Argentina has suffered a dengue outbreak since the beginning of the year 0:51

(CNN Spanish) --

The country reached a historical maximum of registered cases of dengue in one week, according to the Epidemiological Bulletin of the Ministry of Health.

Official statistics report that this season's outbreak is larger and more persistent than in previous seasons.

Beyond the graphics and numbers, a first-person experience of the transit of this disease.

My name is Verónica Pagés, I am a journalist for CNN en Español and I am coming out of a serious case of dengue.

In Argentina, so far this year, more than 134,200 cases have already been registered.

I wanted to share my experience with you.

It took them five days to give me anything resembling a diagnosis, because it was never 100% accurate.

The dengue outbreak in my country caused the reagents to disappear, so in the clinic where they treated me they added the laboratory data with the symptoms I had and that's it: suspicion of dengue.

The closest I came to knowing what was wrong with me.

  • Argentina registers an increase of 86% in dengue cases compared to 2023

I started day 1 with a headache and what we call in my country “having my body half cut.”

Something that incubates, something that usually goes away with an ibuprofen and a little rest.

There was ibuprofen and not so much rest.

During the night I was woken up by devilish chills, I couldn't stop shivering and the temperature of this Buenos Aires summer couldn't be the reason.

I grabbed the thermometer as best I could and it jumped to 38.9 degrees.

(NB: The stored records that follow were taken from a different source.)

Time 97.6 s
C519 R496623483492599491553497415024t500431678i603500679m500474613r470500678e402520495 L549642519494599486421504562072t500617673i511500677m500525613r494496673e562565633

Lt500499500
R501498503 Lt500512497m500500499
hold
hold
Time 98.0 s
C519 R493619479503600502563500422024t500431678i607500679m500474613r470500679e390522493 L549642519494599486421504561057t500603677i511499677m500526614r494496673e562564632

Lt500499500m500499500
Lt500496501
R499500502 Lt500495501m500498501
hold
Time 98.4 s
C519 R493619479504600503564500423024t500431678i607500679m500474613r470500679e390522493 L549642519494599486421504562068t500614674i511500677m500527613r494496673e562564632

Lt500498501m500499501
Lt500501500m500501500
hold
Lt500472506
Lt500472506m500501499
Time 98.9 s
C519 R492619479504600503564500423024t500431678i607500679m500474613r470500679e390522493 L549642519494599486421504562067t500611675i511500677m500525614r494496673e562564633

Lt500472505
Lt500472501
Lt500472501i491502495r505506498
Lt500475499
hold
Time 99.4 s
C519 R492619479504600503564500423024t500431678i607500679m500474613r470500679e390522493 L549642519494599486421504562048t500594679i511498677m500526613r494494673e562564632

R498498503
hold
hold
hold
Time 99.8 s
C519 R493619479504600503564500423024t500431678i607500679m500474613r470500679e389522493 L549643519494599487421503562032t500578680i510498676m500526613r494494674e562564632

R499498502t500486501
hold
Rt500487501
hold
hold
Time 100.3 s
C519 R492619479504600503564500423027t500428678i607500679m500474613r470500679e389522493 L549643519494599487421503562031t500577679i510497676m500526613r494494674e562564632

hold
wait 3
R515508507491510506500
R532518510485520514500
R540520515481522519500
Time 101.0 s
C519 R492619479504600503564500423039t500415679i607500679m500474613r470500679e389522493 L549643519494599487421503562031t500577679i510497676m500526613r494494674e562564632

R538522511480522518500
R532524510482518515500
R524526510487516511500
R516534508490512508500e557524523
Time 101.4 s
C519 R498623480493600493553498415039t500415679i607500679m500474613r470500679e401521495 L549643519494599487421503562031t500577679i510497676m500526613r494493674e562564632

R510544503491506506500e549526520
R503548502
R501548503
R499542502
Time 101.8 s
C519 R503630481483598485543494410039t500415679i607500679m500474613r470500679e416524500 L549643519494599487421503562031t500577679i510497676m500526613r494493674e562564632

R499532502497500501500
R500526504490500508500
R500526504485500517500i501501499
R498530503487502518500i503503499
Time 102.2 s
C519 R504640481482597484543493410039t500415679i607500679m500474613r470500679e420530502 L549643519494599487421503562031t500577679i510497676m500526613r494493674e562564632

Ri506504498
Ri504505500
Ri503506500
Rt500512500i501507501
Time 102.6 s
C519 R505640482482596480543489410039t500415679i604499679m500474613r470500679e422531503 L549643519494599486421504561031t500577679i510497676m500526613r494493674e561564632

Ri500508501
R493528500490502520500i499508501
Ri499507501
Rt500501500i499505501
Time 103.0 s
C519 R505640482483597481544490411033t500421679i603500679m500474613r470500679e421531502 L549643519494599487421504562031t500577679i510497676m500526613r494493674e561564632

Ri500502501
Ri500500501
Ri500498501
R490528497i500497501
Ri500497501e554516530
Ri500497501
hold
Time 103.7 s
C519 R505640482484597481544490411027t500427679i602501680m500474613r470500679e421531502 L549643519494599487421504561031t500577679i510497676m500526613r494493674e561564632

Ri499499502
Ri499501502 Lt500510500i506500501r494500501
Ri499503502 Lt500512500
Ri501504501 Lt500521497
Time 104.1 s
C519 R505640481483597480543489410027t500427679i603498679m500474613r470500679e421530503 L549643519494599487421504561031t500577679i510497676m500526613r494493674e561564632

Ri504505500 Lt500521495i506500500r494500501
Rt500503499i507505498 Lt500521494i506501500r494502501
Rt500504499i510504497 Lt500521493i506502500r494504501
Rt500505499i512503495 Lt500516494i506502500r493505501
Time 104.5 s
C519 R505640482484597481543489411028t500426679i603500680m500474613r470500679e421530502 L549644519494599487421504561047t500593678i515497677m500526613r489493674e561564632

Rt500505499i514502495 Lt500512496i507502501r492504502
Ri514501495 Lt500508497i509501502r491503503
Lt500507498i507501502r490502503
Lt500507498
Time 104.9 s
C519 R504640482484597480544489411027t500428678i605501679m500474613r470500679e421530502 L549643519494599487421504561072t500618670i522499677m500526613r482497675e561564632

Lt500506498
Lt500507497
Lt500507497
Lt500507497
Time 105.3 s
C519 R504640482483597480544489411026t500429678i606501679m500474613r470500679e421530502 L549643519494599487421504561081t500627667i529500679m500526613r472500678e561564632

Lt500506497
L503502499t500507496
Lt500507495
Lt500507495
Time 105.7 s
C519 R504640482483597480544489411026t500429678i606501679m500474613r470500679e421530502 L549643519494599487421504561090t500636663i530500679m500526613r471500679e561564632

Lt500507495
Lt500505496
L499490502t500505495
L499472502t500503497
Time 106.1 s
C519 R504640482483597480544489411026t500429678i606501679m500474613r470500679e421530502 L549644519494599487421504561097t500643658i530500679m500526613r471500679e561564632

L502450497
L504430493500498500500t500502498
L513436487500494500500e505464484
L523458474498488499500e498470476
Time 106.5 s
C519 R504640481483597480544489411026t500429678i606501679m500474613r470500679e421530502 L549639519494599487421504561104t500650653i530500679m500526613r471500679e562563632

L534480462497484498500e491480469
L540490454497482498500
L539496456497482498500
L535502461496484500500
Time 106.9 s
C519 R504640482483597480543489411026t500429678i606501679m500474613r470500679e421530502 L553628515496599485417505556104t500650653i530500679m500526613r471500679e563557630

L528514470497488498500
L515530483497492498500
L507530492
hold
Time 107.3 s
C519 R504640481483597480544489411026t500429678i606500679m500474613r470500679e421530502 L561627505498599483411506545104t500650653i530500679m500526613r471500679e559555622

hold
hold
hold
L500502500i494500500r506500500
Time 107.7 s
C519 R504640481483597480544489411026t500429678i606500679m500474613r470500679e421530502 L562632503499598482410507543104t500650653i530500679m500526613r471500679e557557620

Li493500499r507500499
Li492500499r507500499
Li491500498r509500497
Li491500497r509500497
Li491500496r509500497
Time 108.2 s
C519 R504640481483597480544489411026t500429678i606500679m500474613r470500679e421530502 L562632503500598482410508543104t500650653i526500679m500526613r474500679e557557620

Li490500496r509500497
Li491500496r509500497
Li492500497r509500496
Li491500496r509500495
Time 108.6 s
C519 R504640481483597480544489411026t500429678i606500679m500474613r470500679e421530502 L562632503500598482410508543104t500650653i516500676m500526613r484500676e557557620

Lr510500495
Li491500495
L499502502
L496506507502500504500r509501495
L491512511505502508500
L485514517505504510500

Feeling my way, I took another ibuprofen (I repeat it because I was doing things wrong).

In the morning I felt better and was encouraged to get on my bike to go to work.

A sunny day to take advantage of.

Shortly after arriving I commented, as well as when passing by, that I wasn't feeling so good, but the whirlwind and adrenaline of work took me forward without any major problems.

The issue was when the whirlwind and adrenaline subsided, and the discomfort became devastating.

The headache had deepened in his eyes, the stiffness in his back was now paralyzing, and the chills had returned.

A colleague told me not to take ibuprofen (another one) because if it was dengue it could be counterproductive, due to blood clotting.

Dengue? I thought.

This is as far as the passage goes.